Tuesday, December 28, 2021

'Less Neurotic Than the Has-been'

At the bottom of the year, in a dark time, regardless of our latitude, the world can be a cold, uncompanionable place. Some of us will seek succor in books. Among the reliably soothing pleasure-givers is A.J. Liebling. How odd that a writer who earned his living from mass-market journalism, whose copy ran between the ads for Scotch and jewelry in The New Yorker, should be a source of palliation. With P.G. Wodehouse he has this in common, as well as one of the last century’s masterful prose styles. 
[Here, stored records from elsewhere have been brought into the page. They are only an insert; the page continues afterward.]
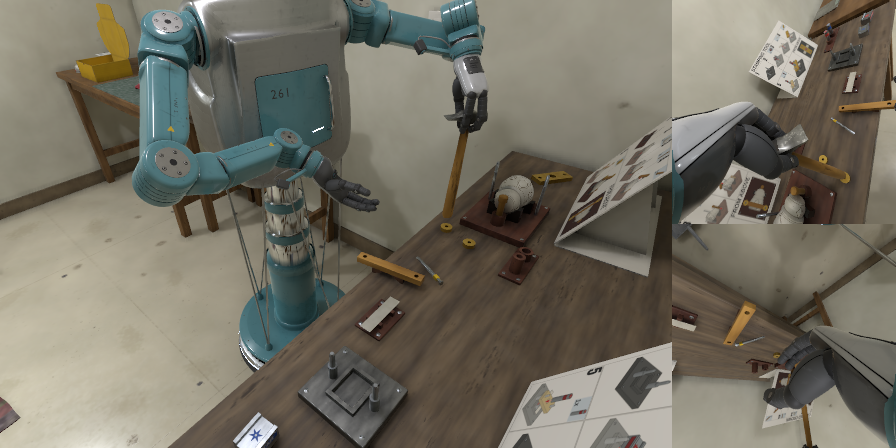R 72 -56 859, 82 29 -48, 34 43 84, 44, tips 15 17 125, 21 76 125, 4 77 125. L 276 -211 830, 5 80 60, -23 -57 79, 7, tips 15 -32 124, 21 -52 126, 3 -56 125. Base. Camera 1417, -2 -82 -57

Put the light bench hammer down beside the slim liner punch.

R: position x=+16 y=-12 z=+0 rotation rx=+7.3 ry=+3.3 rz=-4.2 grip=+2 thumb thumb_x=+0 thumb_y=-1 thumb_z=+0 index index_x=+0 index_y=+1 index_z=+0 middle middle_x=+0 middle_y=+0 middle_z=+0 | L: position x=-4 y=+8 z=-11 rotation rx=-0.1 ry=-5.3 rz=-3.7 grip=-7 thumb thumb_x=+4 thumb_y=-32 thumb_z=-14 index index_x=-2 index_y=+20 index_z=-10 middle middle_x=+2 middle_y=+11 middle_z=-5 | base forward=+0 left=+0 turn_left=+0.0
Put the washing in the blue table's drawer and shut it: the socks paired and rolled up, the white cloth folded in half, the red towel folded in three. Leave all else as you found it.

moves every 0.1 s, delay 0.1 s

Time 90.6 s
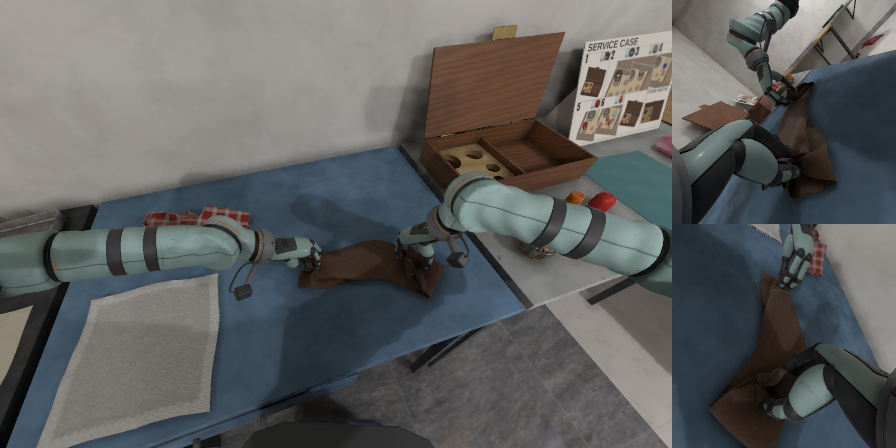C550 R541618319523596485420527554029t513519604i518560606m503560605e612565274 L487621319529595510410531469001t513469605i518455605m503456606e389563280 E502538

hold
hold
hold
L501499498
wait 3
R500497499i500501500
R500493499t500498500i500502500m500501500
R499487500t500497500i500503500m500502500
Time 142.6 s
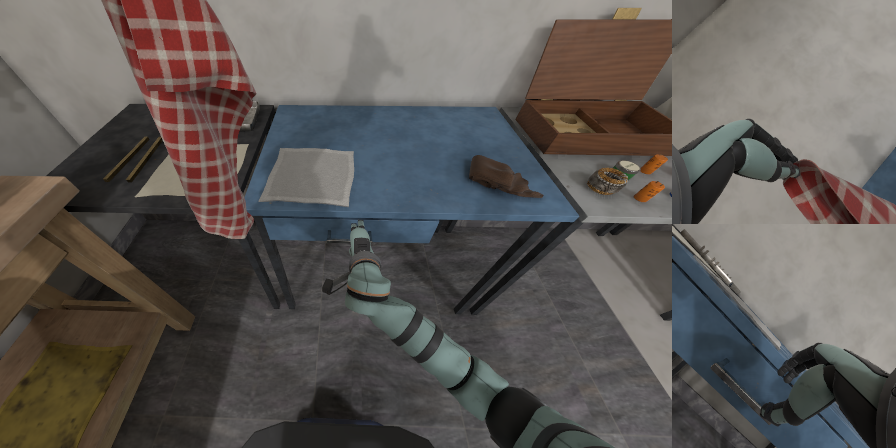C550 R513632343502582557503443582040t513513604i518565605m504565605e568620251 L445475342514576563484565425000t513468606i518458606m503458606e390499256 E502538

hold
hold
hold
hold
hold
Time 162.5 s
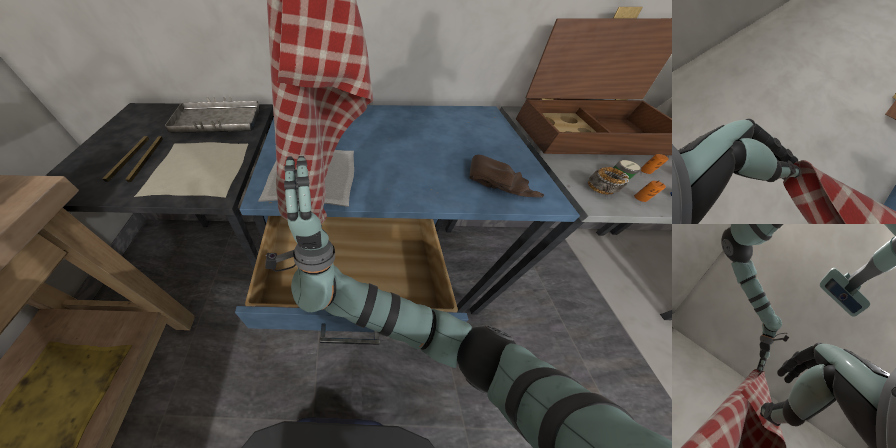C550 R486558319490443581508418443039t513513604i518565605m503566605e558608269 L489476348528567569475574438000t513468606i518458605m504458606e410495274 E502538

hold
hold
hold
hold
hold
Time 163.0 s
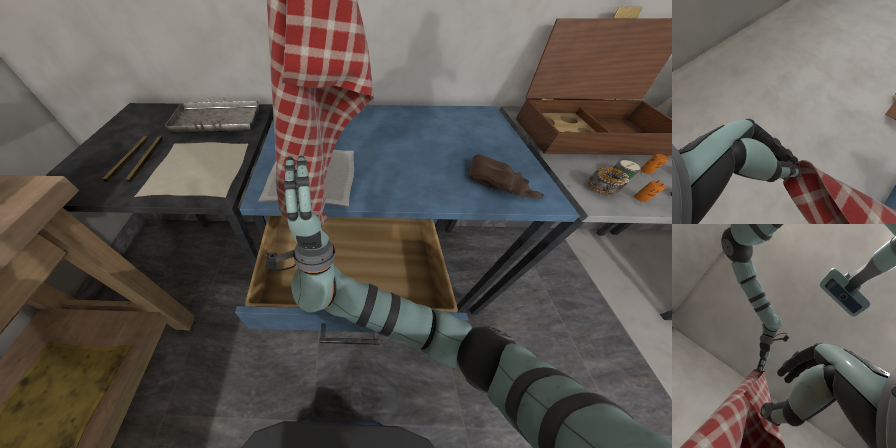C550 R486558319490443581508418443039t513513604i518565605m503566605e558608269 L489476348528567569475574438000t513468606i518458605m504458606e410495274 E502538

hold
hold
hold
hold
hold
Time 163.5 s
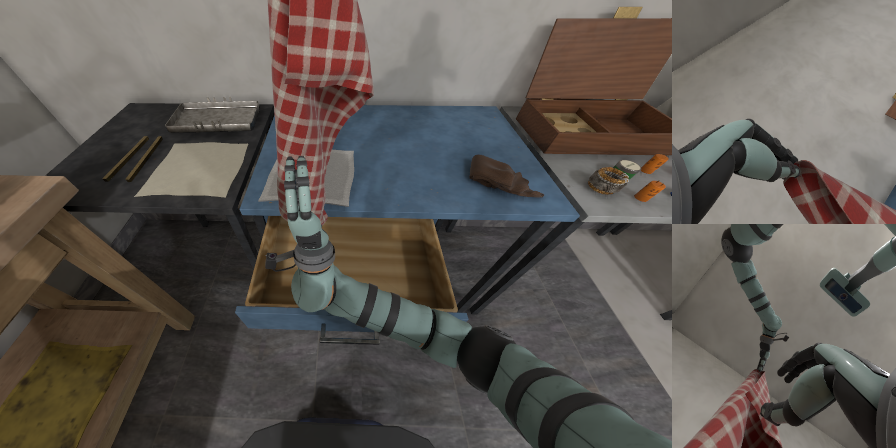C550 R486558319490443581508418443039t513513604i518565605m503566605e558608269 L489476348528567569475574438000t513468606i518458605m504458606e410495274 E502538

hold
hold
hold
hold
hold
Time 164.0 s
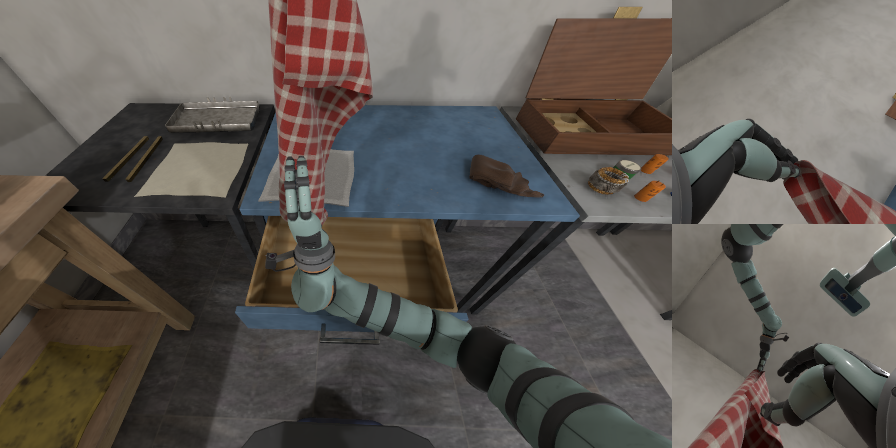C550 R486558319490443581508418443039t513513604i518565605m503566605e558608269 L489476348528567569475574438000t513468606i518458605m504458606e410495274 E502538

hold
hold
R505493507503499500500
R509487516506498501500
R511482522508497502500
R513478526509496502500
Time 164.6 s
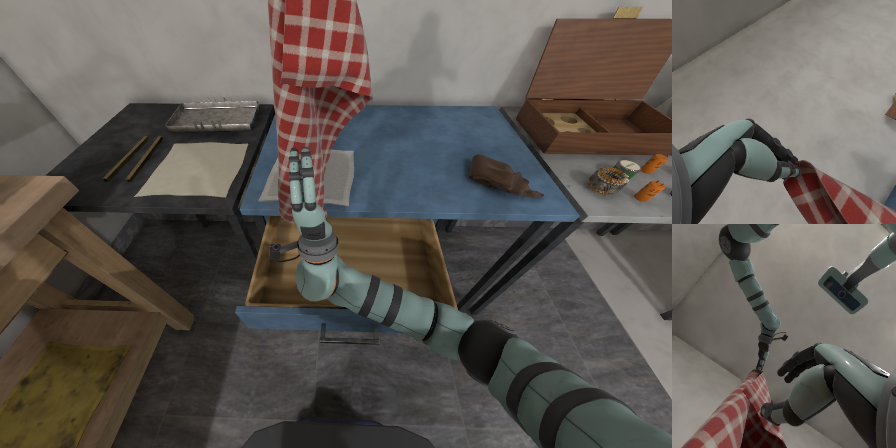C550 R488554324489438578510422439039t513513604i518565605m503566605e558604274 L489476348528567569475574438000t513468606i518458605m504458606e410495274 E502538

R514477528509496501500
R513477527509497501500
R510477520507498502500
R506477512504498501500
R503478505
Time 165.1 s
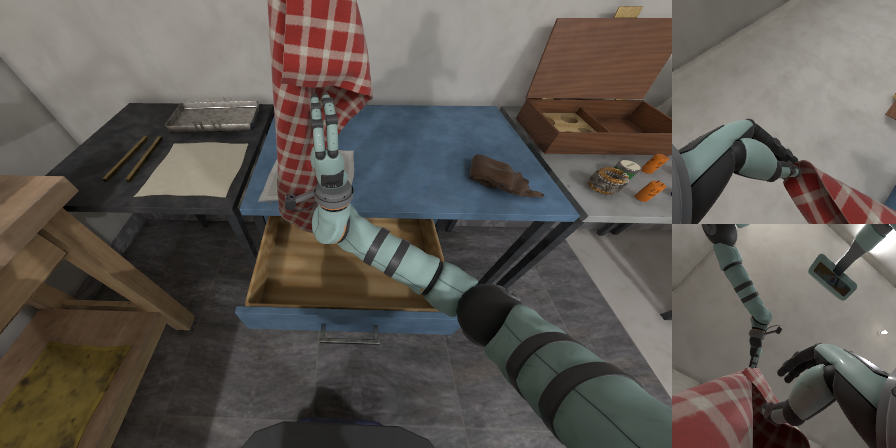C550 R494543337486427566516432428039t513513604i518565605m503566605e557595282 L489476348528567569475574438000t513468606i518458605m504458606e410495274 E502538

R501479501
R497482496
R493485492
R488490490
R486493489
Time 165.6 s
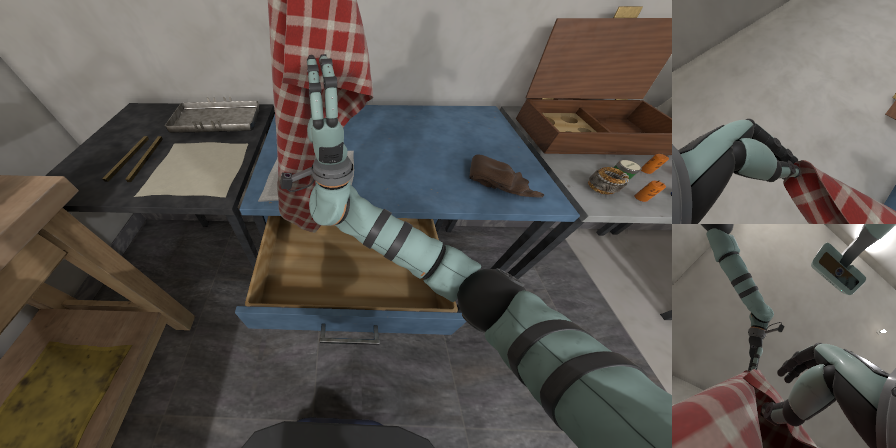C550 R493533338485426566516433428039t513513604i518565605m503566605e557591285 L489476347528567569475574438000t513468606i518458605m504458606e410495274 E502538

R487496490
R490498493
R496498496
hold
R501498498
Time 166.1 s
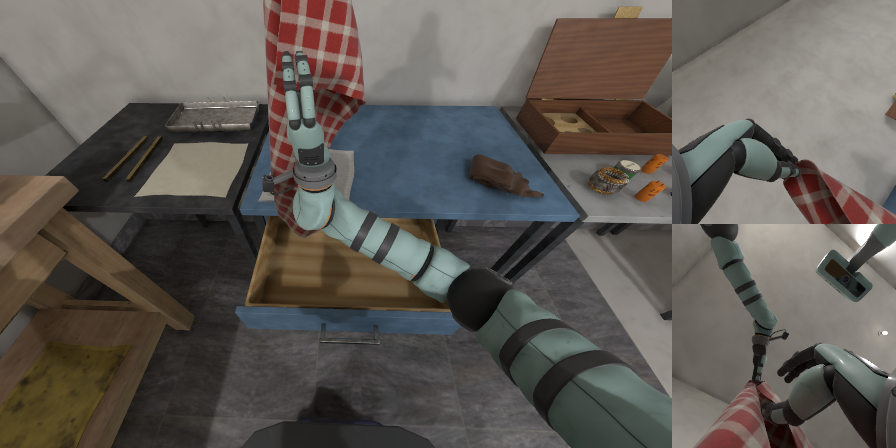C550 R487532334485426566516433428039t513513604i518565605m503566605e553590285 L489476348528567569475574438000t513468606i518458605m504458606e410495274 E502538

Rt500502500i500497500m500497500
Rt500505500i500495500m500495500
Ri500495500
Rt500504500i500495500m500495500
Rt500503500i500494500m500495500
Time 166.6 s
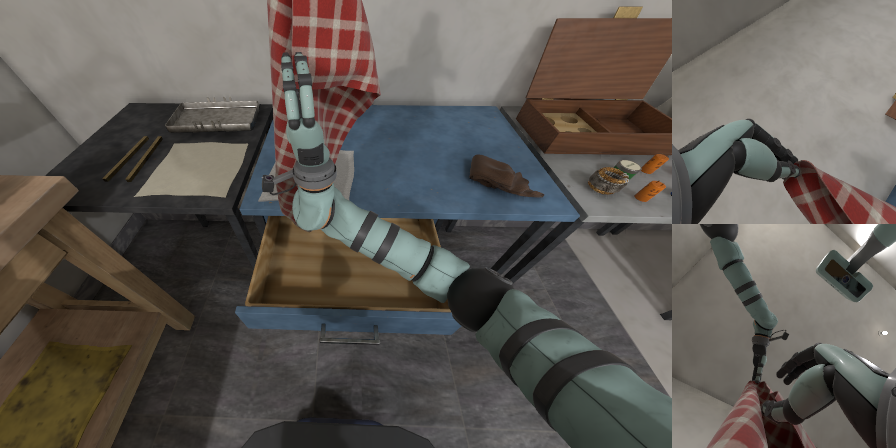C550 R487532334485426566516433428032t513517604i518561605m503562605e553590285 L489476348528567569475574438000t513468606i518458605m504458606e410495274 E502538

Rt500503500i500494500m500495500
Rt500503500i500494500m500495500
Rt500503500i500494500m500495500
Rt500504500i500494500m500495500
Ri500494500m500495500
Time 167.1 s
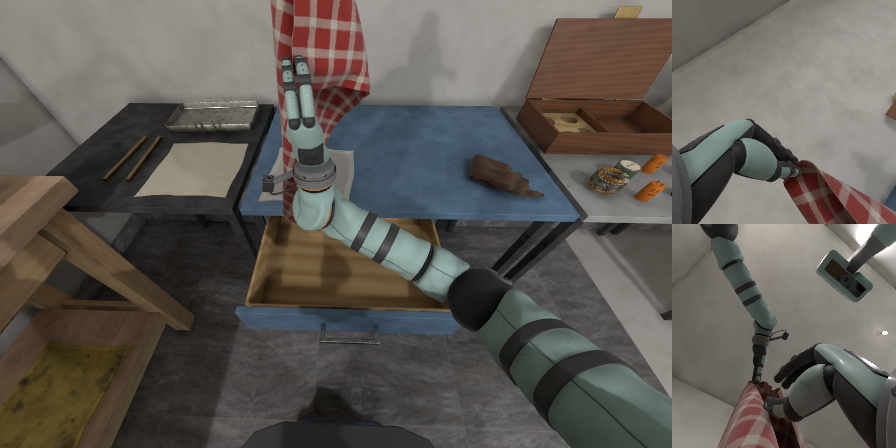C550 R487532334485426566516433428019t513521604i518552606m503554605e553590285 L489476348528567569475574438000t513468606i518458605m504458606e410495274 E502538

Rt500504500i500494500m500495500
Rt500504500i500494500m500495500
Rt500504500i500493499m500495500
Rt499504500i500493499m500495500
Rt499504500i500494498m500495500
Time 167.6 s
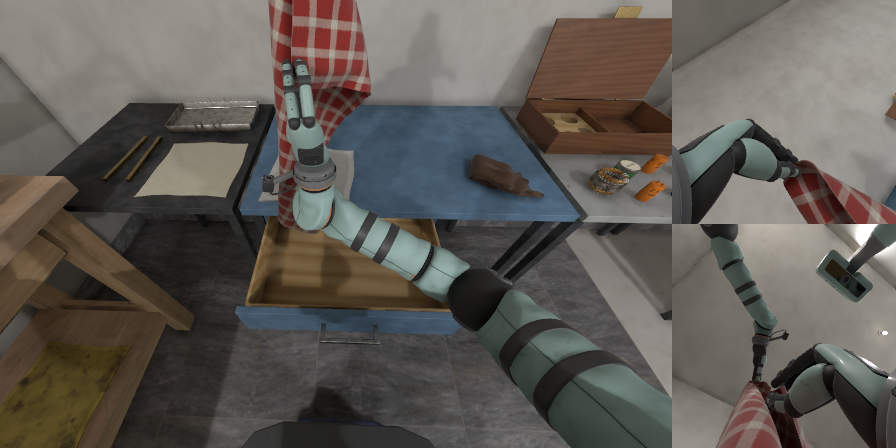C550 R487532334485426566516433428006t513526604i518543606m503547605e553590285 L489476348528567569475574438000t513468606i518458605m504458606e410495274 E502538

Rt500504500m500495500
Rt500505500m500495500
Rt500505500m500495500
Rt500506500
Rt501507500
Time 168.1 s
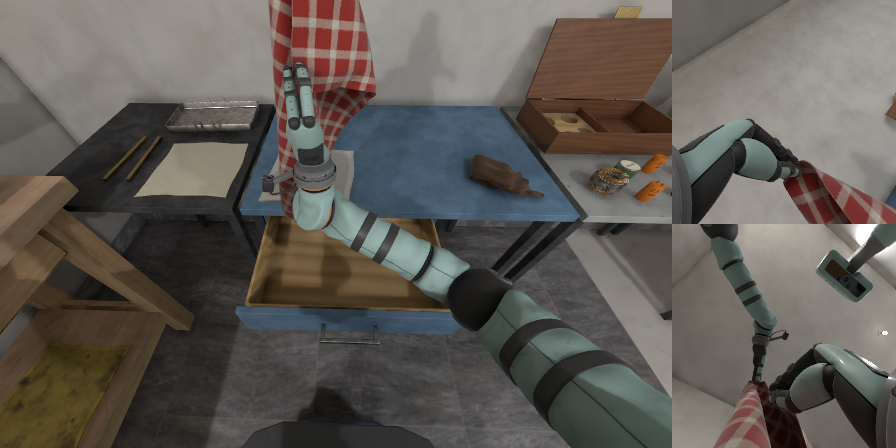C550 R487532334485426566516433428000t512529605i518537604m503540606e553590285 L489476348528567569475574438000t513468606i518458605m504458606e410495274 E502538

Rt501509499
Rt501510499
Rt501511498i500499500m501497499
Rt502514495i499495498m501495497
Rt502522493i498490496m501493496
If you are new to his work I would suggest you start with Between Meals: An Appetite for Paris (1962) – perhaps the book I have most often reread -- followed by Normandy Revisited (1958), The Sweet Science (1956) and The Earl of Louisiana (1961). The subjects of these books are, respectively, food and France, World War II in Europe, boxing and Louisiana politics, but such capsule descriptions are misleading. Liebling is a journalist in the sense that Laurence Sterne is a writer of prose fiction. Both are utterly idiosyncratic. In “The Dollars Damned Him,” a 1961 review of recent books by and about Stephen Crane, he writes:

 

“The run-of-the-mill critic is a Linnaean; he likes to pop his specimens into plainly labeled phials, and Crane, genus Doomed Genius, went into the one labeled `Edgar Allan Poe.’ Because of the brief span between his late birth, in 1871, and his early death, in 1900, he became the least in focus of American masters, like a man seen through binocular lenses with one set for short distance and the other for long.”

 

Liebling, too, has been badly misclassified by critics and readers. We don’t know how to deal with first-rate writers who are no novelists or poets. For a man burdened by depression, he had a notably exuberant style. His work is celebratory, even when describing soldiers and boxers, because he admired courage and men who shared his gift for cracked eloquence and eccentricity. Here is a sample from The Earl of Louisiana. Liebling describes a bit player, Curley, once a boxer, now a bookmaker in Jefferson Parish:

 

“Curley is a barrel of a man, an old lightweight who never got anywhere and is now unregenerately fat. Men like him are more sentimental about the game than ex-champions, who are often bitter about managers who stole their money. The never-was is less neurotic than the has-been.”

 

Liebling’s work is filled with profiles that feel like miniature self-portraits. When writing about Earl Long, Colonel Stingo, Whitey Bimstein or Izzy Yereshevsky, he is writing about himself. Liebling died on this date, December 28, in 1963, at age fifty-nine – like Crane, far too young.

 

[You’ll find “The Dollars Damned Him” collected in Liebling at The New Yorker: Uncollected Essays (eds. James Barbour and Fred Warner, University of New Mexico Press, 1994).]

1 comment:

  1. Liebling is one of my favorites for the same reason Truffaut is one of my favorite film makers.

    They were both generous in their forgiveness of the sins of their subjects while still pointing them out. A Liebling piece on a boxer was sort of like his description of eating a good meal or having a good drink----he would roll it around, savor it and then you could just taste it yourself. And each mouthful ended with a smile. I think he died a timely death. I can't imagine what he would have done with the explosion of the 60s.